ちなみに原作は前半と後半に分けて綴られており、映画のストーリーとは違う世界観と時系列で描かれています。

 

舞台は遡る事1980年代後半、主人公の鈴木夕樹が成岡繭子と合コンで初対面する、当時の若者のライフスタイルが懐かしくも鮮やかに蘇る場面から物語の幕が上がります。


その後交際期間を経て卒業から就職で、夕樹は東京赴任となり、2人はいわゆる遠距離恋愛から、夕樹は職場で出会った石丸美弥子と、いわゆる二股に及ぶという、超定番の展開へと続きます。
一定年齢以上の読者各位にとっては「そりゃあまりにベタ過ぎでしょ」的な場面が散りばめられていますが、一方で自身の若かった当時が甘酸っぱく照れくさく蘇り、読み進める事が止められません。

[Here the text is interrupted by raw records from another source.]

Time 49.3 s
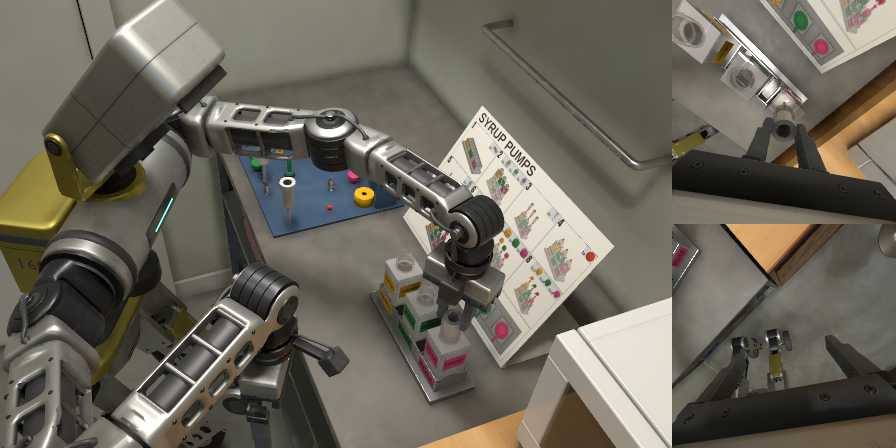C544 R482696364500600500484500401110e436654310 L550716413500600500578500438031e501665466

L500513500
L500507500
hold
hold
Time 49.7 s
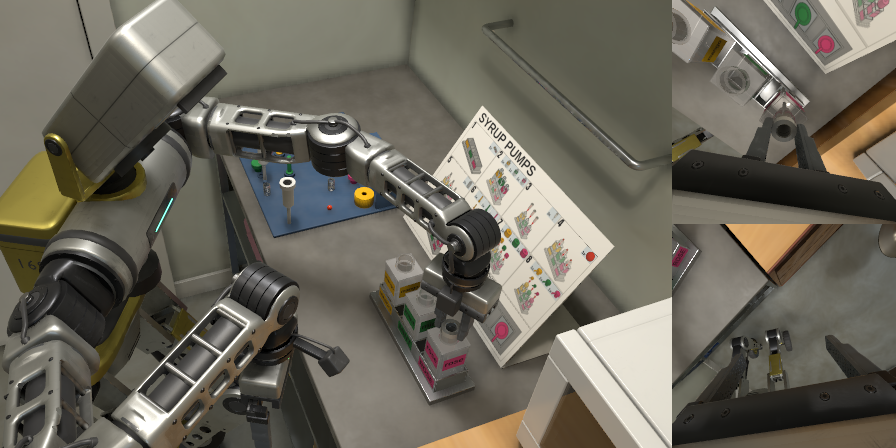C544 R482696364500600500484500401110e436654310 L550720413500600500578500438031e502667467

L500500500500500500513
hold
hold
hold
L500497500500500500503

残念ながら自称硬派でモテない学生時代を納得させていた大山哲には、この手の感情の揺れが記憶の中に見当たりませんが、それでも顔相を崩しながら、違和感無く最後まで読み進めました。

 

そしてラストシーンの描写もサラリと読み流そうとしたその時、思わず目を見開いた私は、登場人物名が誤植では無いかと疑うかのように目を見開き、複数回その部分だけを繰り返し確かめました。
「あっぱれ」「ヤラレタ」感が心地良く、完全に1本取られました。


私が果たして何を申し上げたいのか、それはぜひご自身でお確かめください。
ヒントは冒頭、原作は「前半と後半に」とご紹介しましたが、実はこれらは1本の時系列で繋がってはおらず、前半後半が同時進行の物語…ここまでにしておきましょう。

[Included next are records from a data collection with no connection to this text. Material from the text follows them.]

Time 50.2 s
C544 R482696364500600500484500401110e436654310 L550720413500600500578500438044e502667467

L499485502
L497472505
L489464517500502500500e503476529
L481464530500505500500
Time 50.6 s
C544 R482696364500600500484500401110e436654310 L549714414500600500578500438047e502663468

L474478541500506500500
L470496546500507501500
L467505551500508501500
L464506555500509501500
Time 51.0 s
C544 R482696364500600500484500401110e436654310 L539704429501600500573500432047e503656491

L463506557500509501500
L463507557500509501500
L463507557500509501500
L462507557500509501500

こうした世界観を映画という1つのスクリーンの中で描くのは至難の業で、この作品の最高の「要」となるこのマジックを、やはり描き切る事が叶わなかったみたいです。


ネット上の映画に関する口コミには辛辣な感想が多く、これら口コミで原作に対する負の先入観を抱いてしまわれないかと、正直心配していたりします。


誰が何と言おうと、イニシエーション・ラブは原作に限ると、ここに明言申し上げます。
出演者のファンだからと映画館に足を運ばれ、ガッカリ感を声にされた方々にもぜひ、大山哲に騙されたつもりで、原作をご一読いただければと切に願うばかりです。